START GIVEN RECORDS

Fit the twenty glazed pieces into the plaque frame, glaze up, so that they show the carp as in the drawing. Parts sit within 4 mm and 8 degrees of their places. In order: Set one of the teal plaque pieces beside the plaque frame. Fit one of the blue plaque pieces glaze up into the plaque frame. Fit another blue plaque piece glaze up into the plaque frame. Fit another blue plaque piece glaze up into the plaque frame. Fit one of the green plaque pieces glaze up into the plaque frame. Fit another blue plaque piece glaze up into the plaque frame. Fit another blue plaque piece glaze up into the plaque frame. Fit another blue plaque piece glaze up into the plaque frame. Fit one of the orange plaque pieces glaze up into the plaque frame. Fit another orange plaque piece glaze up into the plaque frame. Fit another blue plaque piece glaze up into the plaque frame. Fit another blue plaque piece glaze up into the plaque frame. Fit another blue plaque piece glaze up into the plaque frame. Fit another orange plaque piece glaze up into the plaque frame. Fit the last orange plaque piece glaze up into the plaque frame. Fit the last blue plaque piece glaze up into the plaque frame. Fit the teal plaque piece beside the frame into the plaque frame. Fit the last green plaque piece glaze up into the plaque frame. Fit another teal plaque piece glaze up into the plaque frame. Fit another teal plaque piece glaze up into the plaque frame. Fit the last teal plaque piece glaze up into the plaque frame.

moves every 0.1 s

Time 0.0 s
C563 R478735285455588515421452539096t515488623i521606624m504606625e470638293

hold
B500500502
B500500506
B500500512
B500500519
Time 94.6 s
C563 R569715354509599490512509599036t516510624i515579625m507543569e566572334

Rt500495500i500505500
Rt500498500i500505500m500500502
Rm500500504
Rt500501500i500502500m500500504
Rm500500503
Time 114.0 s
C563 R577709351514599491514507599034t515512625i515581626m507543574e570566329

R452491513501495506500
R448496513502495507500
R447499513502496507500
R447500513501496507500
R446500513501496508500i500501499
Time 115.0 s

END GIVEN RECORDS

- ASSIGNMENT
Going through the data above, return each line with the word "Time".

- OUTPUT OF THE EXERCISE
Time 0.0 s
Time 94.6 s
Time 114.0 s
Time 115.0 s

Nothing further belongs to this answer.